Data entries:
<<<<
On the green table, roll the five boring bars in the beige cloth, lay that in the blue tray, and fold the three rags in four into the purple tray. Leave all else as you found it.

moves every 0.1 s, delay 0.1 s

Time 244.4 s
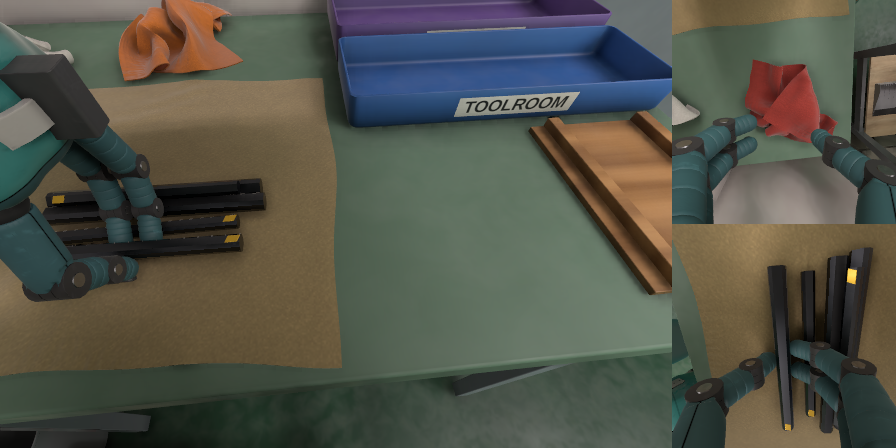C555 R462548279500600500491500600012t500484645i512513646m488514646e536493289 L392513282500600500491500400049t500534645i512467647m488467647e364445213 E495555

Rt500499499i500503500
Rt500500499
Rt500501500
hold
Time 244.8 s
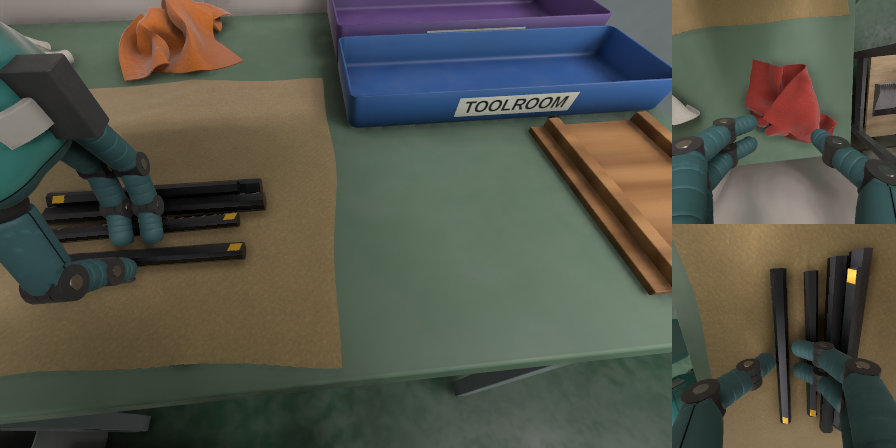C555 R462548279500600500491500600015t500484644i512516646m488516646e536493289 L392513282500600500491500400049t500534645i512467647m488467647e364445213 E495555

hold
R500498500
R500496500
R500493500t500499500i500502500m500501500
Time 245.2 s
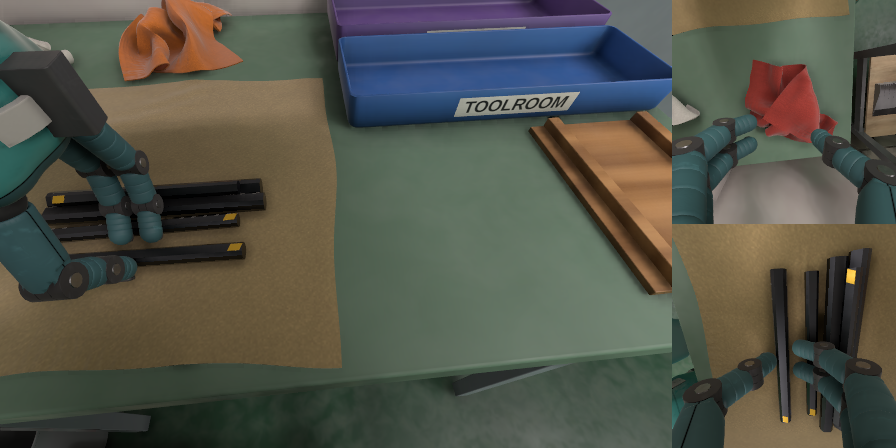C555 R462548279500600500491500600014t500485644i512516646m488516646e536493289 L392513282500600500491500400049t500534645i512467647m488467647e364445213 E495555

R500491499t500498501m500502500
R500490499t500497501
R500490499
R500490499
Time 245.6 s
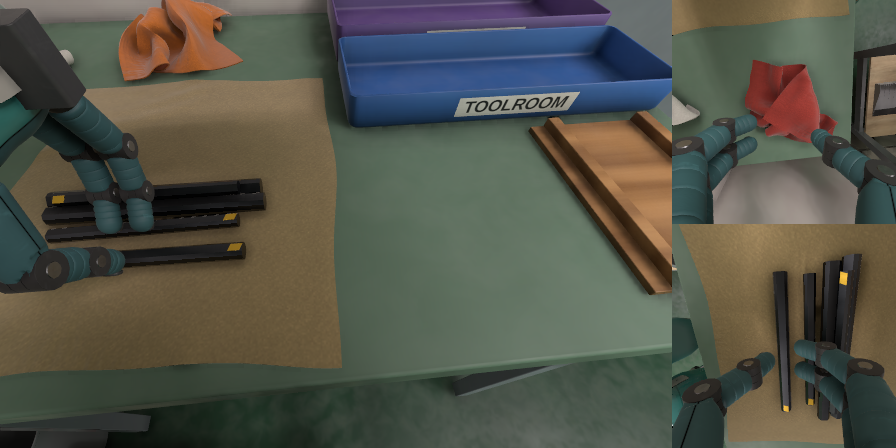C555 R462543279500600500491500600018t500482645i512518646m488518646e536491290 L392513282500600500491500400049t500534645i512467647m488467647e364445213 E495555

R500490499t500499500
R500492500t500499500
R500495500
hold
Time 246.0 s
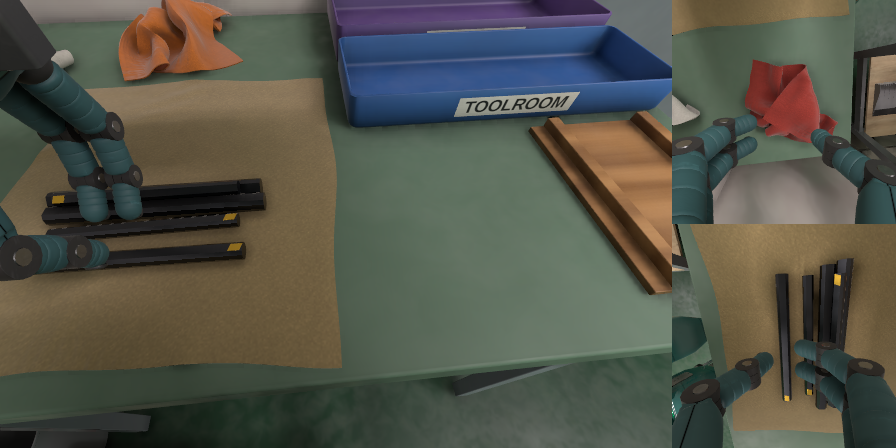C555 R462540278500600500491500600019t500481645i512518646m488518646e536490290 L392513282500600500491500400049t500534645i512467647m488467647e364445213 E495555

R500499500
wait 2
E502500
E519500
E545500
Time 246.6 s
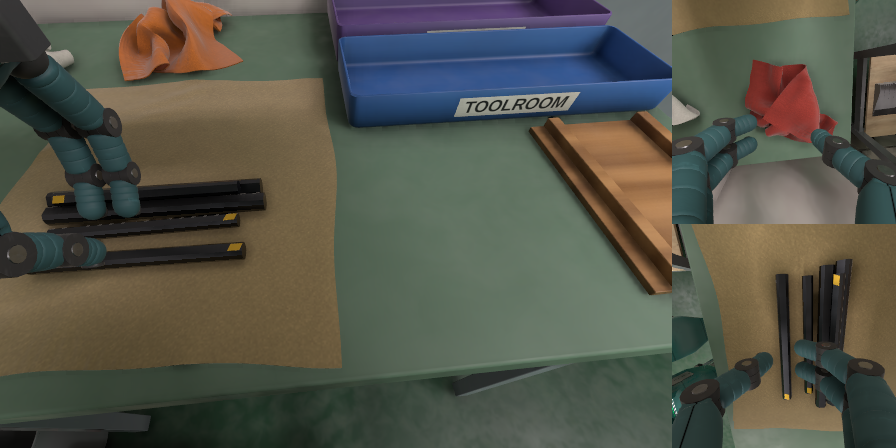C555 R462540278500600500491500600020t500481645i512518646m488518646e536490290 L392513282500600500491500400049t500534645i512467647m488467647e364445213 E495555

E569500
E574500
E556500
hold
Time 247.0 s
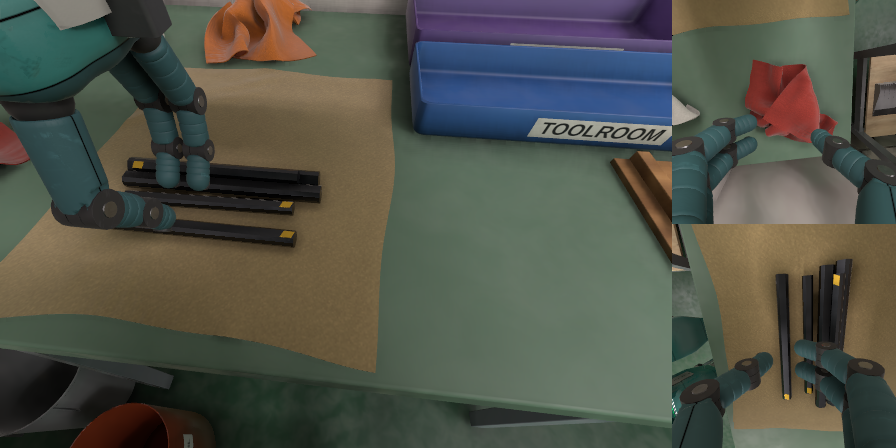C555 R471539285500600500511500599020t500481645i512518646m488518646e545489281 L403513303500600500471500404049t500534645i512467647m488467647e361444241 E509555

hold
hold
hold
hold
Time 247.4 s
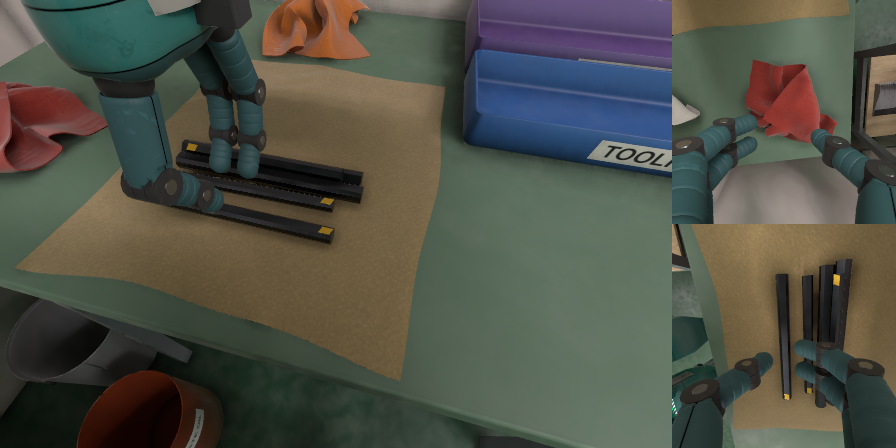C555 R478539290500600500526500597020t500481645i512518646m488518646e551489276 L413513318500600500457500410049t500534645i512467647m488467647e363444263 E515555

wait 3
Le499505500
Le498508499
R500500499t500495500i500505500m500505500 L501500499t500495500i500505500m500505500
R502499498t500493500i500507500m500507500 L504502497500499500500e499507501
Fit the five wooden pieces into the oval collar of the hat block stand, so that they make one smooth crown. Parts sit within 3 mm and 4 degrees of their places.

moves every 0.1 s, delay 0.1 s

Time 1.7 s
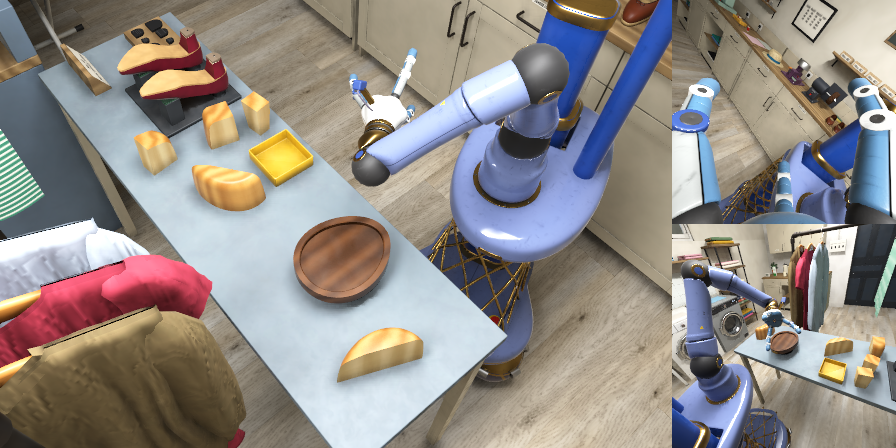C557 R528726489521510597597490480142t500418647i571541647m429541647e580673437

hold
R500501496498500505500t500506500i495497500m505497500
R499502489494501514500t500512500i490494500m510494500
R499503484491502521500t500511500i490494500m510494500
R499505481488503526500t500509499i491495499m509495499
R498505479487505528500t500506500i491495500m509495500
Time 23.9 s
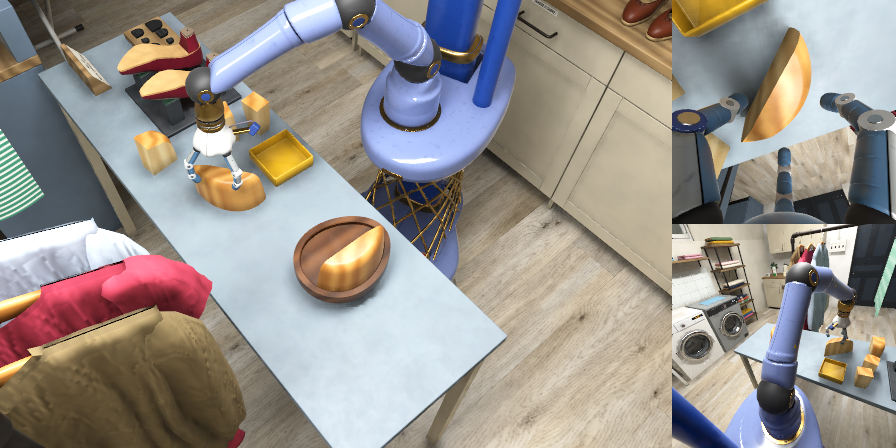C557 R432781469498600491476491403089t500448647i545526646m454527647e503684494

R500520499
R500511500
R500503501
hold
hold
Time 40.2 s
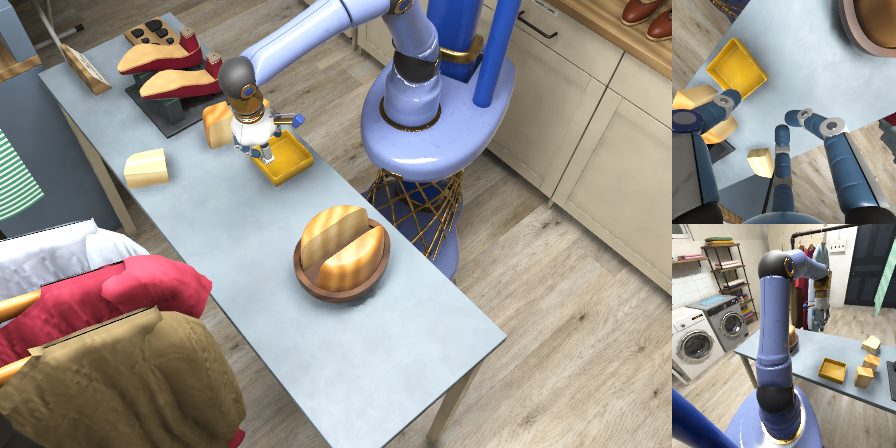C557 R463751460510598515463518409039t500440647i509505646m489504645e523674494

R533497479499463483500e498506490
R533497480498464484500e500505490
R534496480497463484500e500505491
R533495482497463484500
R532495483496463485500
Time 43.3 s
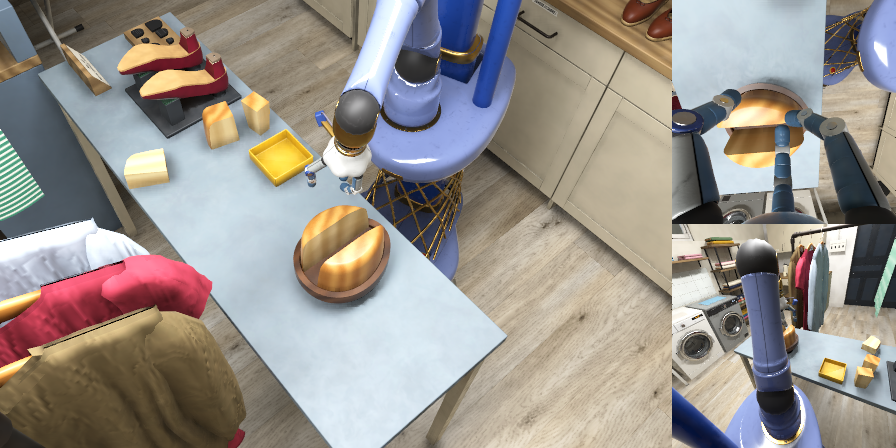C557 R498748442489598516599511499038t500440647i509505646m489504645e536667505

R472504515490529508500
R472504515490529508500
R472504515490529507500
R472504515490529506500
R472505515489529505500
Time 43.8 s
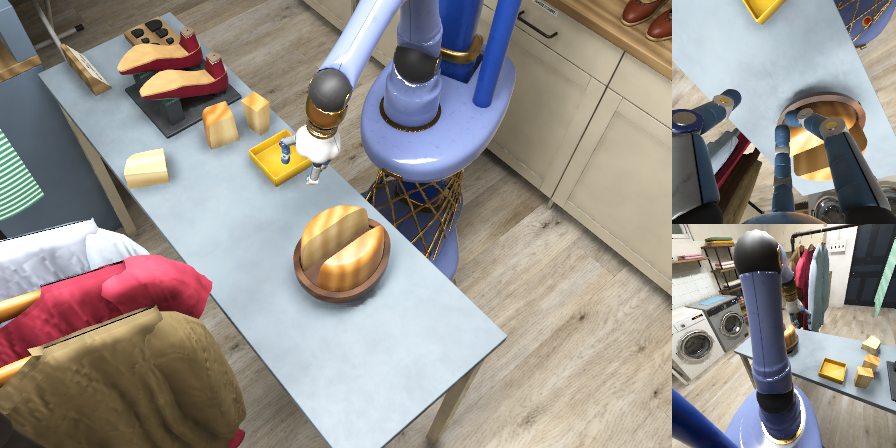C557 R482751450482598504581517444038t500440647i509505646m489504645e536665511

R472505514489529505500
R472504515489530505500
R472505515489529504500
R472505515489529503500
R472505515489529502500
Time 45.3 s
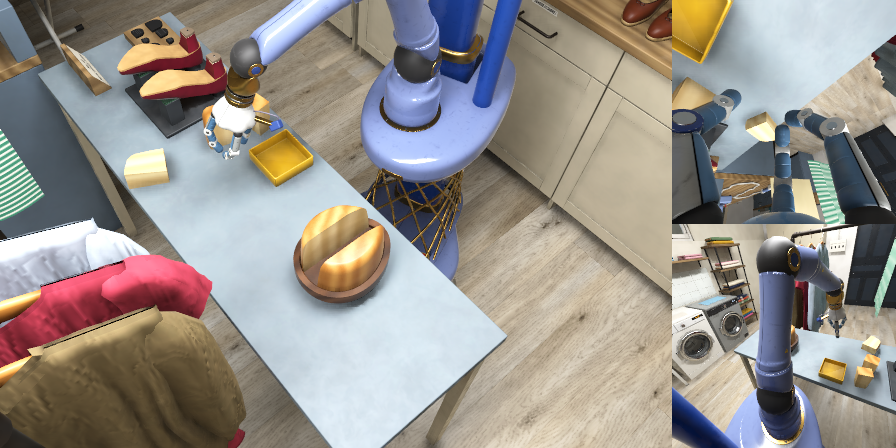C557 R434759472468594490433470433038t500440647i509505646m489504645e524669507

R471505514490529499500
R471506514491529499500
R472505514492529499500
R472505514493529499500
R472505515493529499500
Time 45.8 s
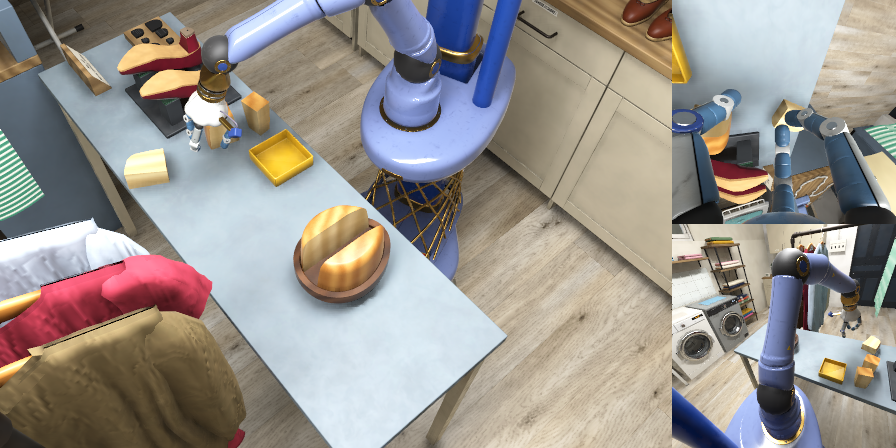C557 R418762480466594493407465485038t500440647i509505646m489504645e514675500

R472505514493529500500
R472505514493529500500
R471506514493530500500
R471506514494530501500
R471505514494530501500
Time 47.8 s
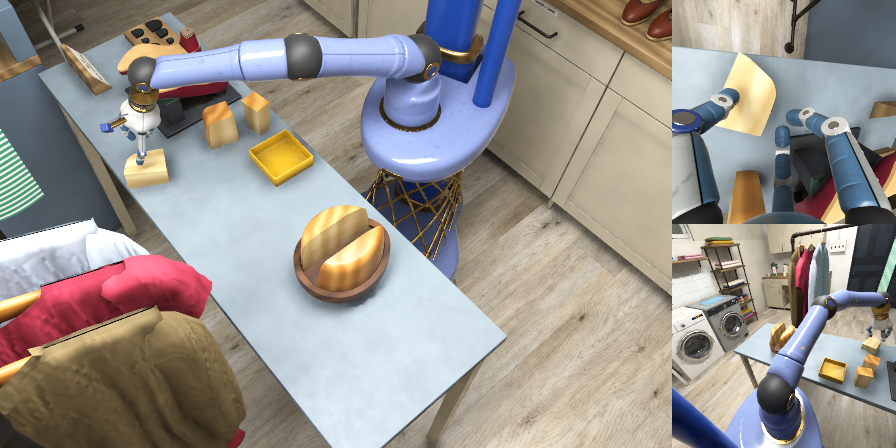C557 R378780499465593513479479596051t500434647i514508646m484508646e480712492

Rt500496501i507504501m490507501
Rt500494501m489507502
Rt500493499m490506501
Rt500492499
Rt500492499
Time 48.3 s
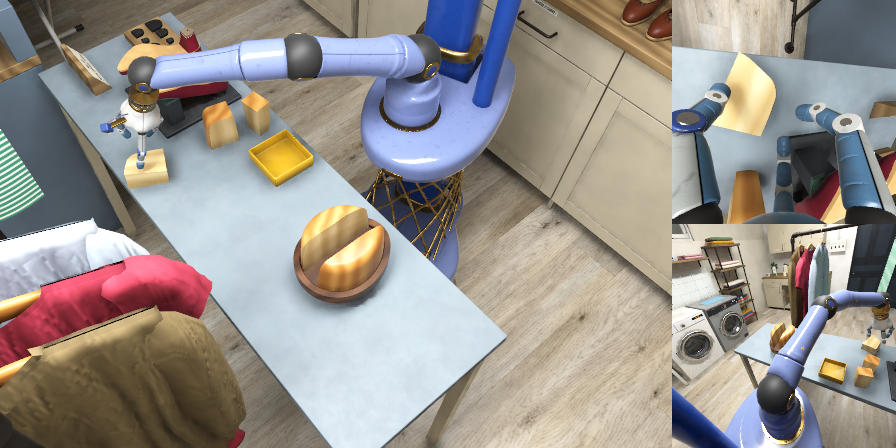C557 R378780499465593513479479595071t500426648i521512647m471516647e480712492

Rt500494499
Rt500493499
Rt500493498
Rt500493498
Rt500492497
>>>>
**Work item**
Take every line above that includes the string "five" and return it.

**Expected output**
On the green table, roll the five boring bars in the beige cloth, lay that in the blue tray, and fold the three rags in four into the purple tray. Leave all else as you found it.
Fit the five wooden pieces into the oval collar of the hat block stand, so that they make one smooth crown. Parts sit within 3 mm and 4 degrees of their places.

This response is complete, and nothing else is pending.